こんにちは。地元の防災部に所属しているさいとうです。

自分で言うのも変ですが、ボクは町会の防災部に所属しているだけあって、おそらく世間一般に比べると防災に対してはかなり意識高い系だと思っています。

東京防災だって目を通してるし、スマホにも防災に関するアプリが入ってます。防災士の資格だって持ってるしね。えっへん。

そんなワタクシですが、いざ大地震に見舞われた時、何だかんだで逃げ遅れてしまうのだと自覚するに至りました。残念ながら、ただのへっぽこ防災士だったんです。

何故に防災士のさいとうは逃げ遅れるのか? 
そのメカニズムをこれから紐解いてみましょう。

鎌倉で被災しました

という妄想をしてみました。被災した時に、ボクはどう感じ、どう行動するのか? 妄想という形で実験します。

今回妄想を開始したのは、鎌倉駅西口から徒歩5分ほどにあるスターバックス御成町店!

なんてオシャンティーな建物でしょう。中もとっても素敵なので、建築好きの方は是非!!

場所はコチラ↓↓↓

このお店でコーヒータイムを楽しんでいると、急に地震に襲われるって設定です。ちなみにボクはカフェラテよりもティーラテ派なので、正しくはティータイム。

テーブルに置いてあるコーヒーカップがカタカタと揺れだし、地震かな? と思った次の瞬間、今まで体験した事のない大きな揺れがボクを襲いました。

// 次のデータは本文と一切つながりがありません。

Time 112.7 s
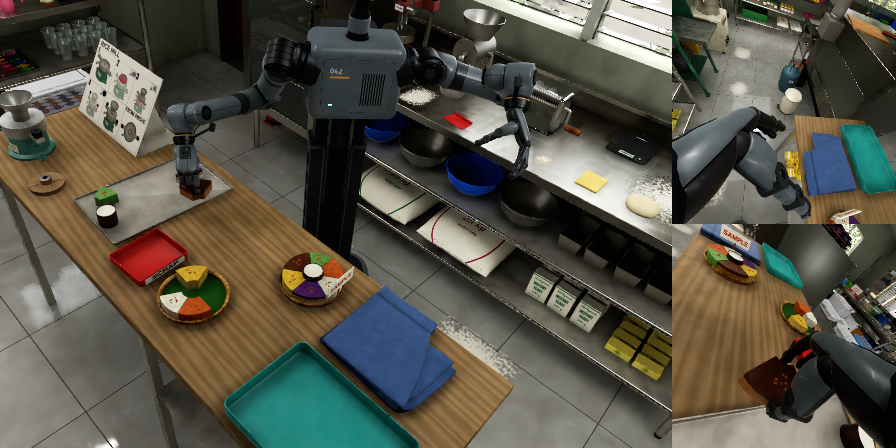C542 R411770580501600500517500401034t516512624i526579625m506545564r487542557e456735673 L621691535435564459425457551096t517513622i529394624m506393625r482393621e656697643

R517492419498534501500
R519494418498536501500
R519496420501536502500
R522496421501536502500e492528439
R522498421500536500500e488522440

ケータイのアラームはあちらこちらでけたたましく鳴りだし、物が落ちる音、誰かの悲鳴が重なる中、建物が崩れてこないか恐怖を感じながら、体を屈めて揺れに耐える時間がずっと、ずっと続く・・・。

1、2分程揺れ続け、ようやく揺れが弱まりはじめました。きっと震度は6弱~6強。揺れが長かったのでマグニチュードもそれなりに大きいはず。

・・・という妄想。

さて、妄想の地震れが治まったので、避難を開始しましょう!!

実は、避難をするって難しい・・・

鎌倉は海が近い。だから、地震の後は津波がコワい。超コワい。。。という事で、お店の外に出てすぐさま避難を始めようと思いましたが、心の声がこう叫びます。

  • 「避難するって言ったって、ドコに避難するするんだよ」
  • 「鎌倉っていってもエリアが広いんだから、鎌倉の駅付近なら津波を心配しなくたって平気でしょ?」
  • 「避難しなくても大丈夫なんじゃないか? 周りは誰も避難してないぞ!」

避難する為に始めた妄想なのに、ボクの頭はそれを拒みます。何故でしょう?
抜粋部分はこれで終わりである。